Blog

Archiv der Kategorie music

heute in der wuhlheide

zugegeben, da muß es schon einen seeehr guten grund dafür geben daß ich mir ronan keating, juli, aura dione, christina stürmer und edita (who the f…???) antue. den gab es. ich war da.

eines ist sicher: nicht meine (musikalische) liga!

dennoch: gut zu sehen wie verschidene künstler (und leider auch weniger begabte aber umso mehr von sich überzeugte singwollenden menschen) in direktvergleich arbeiten.

witziges: eine falsch eingestellte oder einfach nur schlecht bediente nebelmaschine die die ganze bühne unter eine wolke setzte wurde nur im letztem akt vermißt. ansonsten war sie dabei, und wie!!!

licht war da zu genüge, wurde aber auch nur im letztem akt anständig bedient. alle andere künstler begnügten sich mit entweder rot oder blau. dafür aber im wechsel. bühne ganz rot, bühne ganz blau, blau mit pointer, rot mit pointer, oder ohne pointer. miserable leistung, die zweite, der technik.

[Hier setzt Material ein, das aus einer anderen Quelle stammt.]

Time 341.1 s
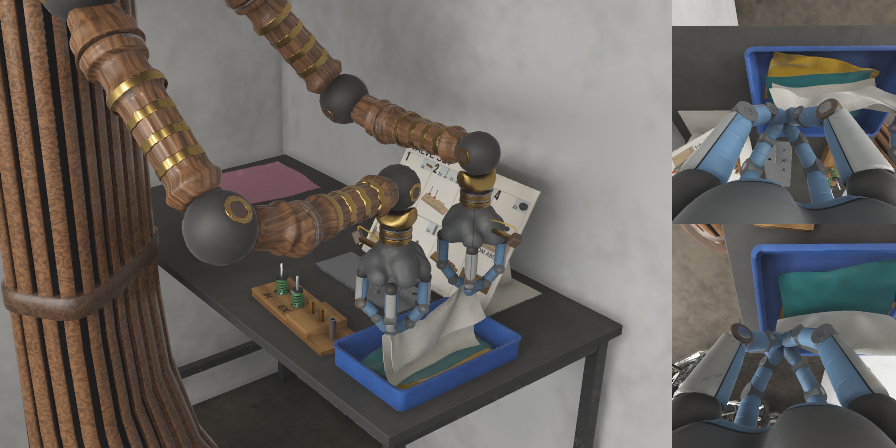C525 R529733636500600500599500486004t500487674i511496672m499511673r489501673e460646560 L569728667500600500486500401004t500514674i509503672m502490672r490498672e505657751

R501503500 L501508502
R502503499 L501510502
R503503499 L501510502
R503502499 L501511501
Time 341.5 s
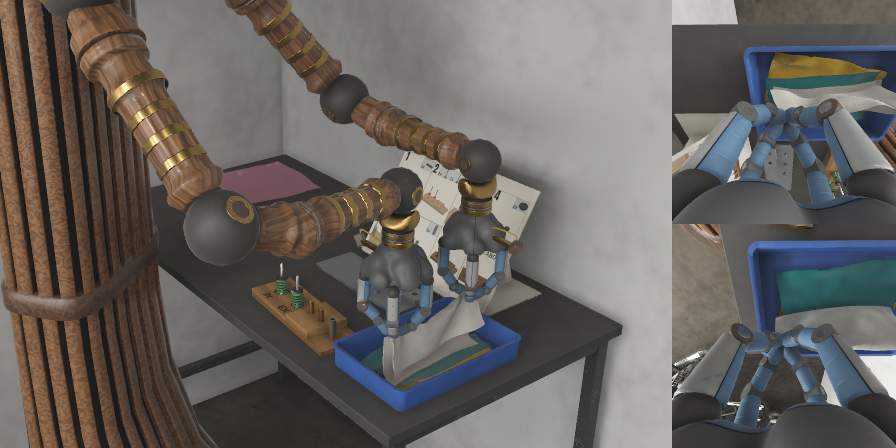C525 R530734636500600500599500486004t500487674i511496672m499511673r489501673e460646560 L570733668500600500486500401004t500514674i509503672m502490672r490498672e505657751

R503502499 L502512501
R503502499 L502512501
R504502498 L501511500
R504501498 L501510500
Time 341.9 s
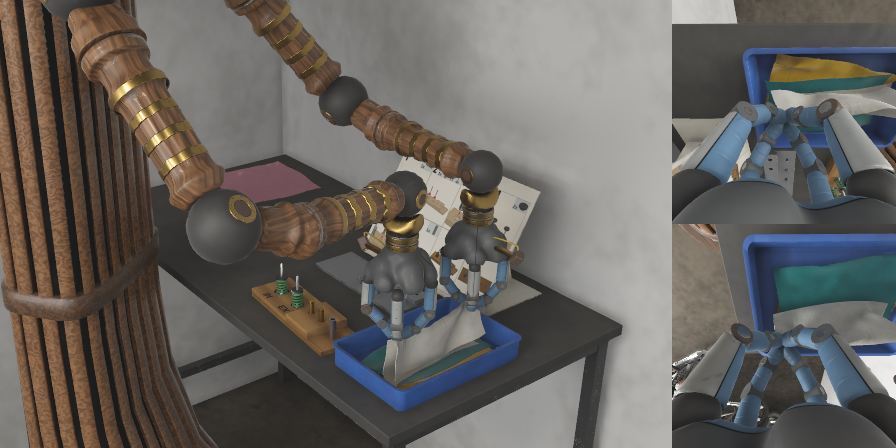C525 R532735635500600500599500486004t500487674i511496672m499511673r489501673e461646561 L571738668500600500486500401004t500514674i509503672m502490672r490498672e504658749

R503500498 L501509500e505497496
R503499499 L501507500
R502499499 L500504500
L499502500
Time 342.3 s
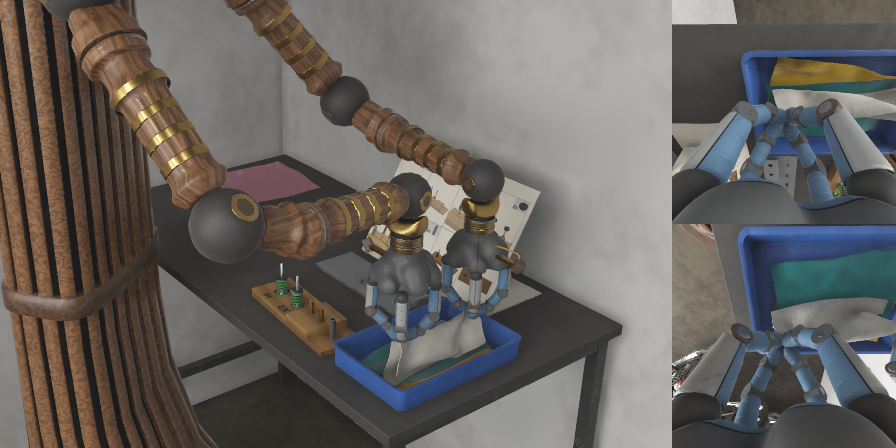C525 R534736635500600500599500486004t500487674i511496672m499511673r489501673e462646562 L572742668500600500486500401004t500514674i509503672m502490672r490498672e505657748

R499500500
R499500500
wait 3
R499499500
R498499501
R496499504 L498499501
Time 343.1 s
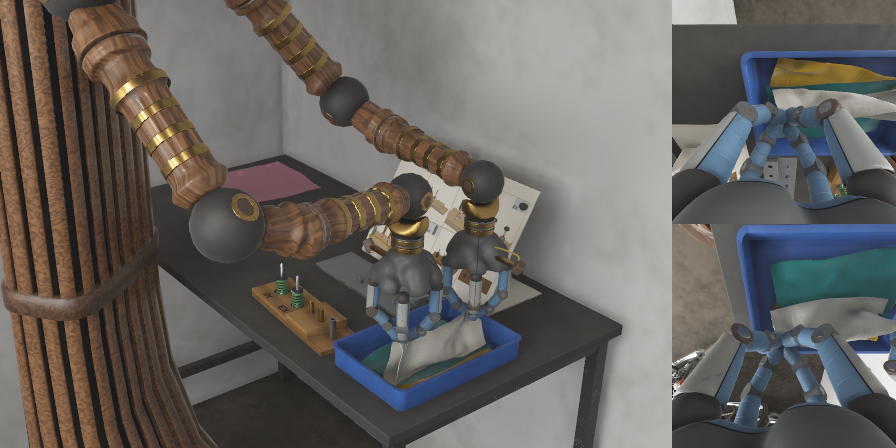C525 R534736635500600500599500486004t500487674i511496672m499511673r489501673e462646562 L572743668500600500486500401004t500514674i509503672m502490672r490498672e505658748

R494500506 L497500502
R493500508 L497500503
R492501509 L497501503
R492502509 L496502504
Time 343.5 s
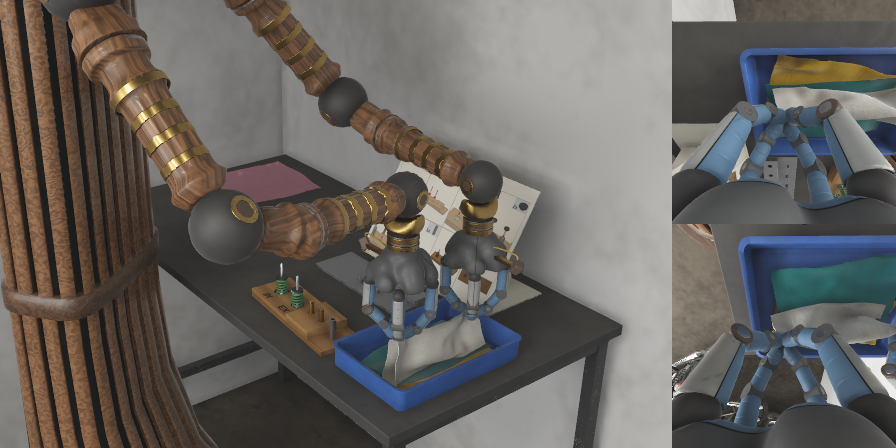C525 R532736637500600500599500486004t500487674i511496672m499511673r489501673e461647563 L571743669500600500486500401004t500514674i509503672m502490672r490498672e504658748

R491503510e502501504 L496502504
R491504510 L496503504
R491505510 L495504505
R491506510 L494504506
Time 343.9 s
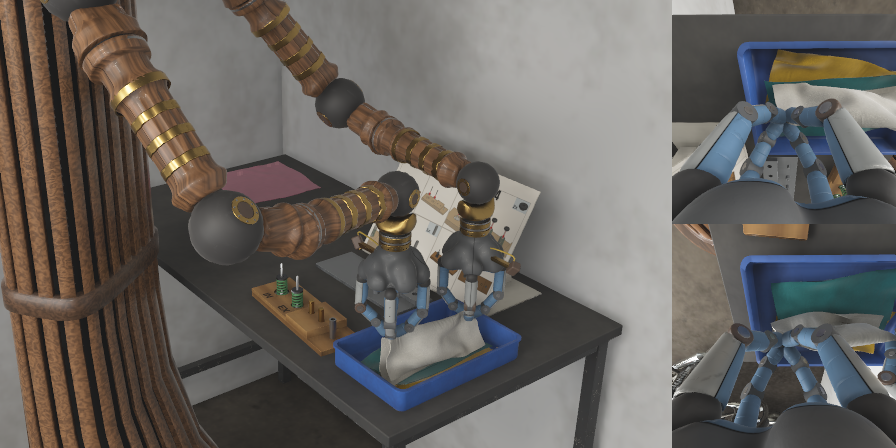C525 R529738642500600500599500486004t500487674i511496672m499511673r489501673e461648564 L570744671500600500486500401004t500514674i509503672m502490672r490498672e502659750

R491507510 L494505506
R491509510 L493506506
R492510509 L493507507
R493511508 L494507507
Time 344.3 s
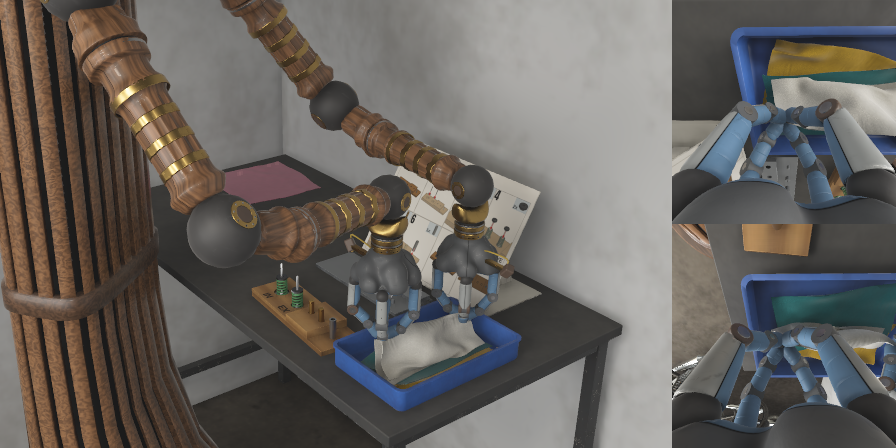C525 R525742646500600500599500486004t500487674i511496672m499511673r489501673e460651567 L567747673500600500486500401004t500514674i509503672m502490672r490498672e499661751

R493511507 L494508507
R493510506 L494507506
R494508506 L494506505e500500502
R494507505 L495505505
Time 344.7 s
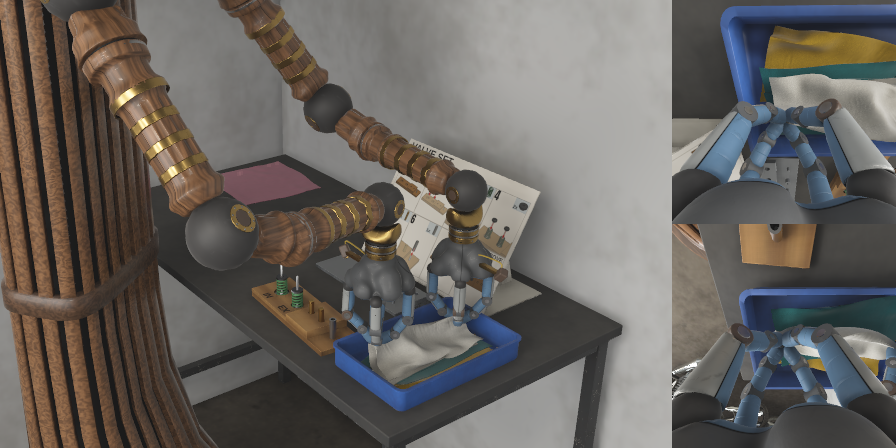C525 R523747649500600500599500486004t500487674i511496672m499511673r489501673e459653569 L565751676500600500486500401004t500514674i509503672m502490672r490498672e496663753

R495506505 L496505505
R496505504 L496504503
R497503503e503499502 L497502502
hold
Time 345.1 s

highlight waren die umbauphasen wo sich lokale radiomoderatoren um die laune des publikums gekümmert haben. goldwert sowas!

von den künstler… christina stürmer zieht ihr ding durch, vermittelt mir das gefühl daß alles einstudiert ist, kann eine große bühne nicht ausnutzen und hört sich besser an gut abgemischt von der cd als live.

aura dione ist auch so ein fall wie christina stürmer. hat sich aber zumindest mit ihren outfit genug mühe gegeben. die fotos sind ok. leider ist eine sammlung von keyboards (zugeballert mit samples) keine band, auch nicht wenn ein gutgemeiner begleitgitarrist und backgrounder noch dazu auf der bühne steht.für mich wars halb-karaoke, nur gut für die weihnachtsfeier.

dann edita. got oh got oh got… wer ist das und was macht sie da??? ein getanze von männliche go-go’s die den ganzen auftritt lang hopsten, eine frau vorne die ständig vom playback gerettet wurde, unverständliche nervige rumgemummle am mikro, high-heels indem sie ersichtlich nicht laufen kann, miserabel abgemischtem ton, unvorteihaftem outfit… aber star-allüren.

juli. bodenständige junge leute die zurecht gefeiert wurden. haben dem volk ihre hit gegeben und das publikum war glücklich. kein großer schnickschnack, auch vollkommen verloren auf der große bühne, aber von der performance her eine anständige leistung.

ronan keating als letzter. endlich mit ein mann am lichpult! ein künstler der die ganze bühne ausnutzt, der kilometer hin-und-her läuft um die leute bei sich zu haben, auch die die nicht genau vor der bühne stehen. er paßt seine performance an den titeln an. jemand der “echt” wirkt. der ein fenomenalen background mit auf der bühne hat. ronan keating hat als einzige für mich seine hausaufgaben gemacht. chapeau!

zum schluß gabs noch ein knackigen feuerwerk. damit schickte man die leute heim. die idee ist toll. das muß ich mir merken.

auch wenn es definitiv nicht meine mucke war, die lokation wird mich wieder sehen. bis dahin werd ich bestimmt verdrängt haben daß mir dort ein becher mit cola dreieinnhalb euro kostet.
aufm foto (irgendwo aufm steg): ronan keating

100_3236a.JPG

veröffentlicht am 14. August 2011 unter music, flying outside

8 Kommentare »

we are the champi(gn)ons!

lots of good good music yesterday in potsdam! lots of people outside to see culture & shima and the big beat boys & steffi ringel. people that are not affraid of geting wet, musicians that are professional enough to play under any weather. chapeau!

100_2676a.JPG

veröffentlicht am 31. Juli 2011 unter music, flying outside

0 Kommentare »

gilmour-project

wers gestern verpaßt hat, der hats wirklich was verpaßt!!! mucke vom feinsten!!!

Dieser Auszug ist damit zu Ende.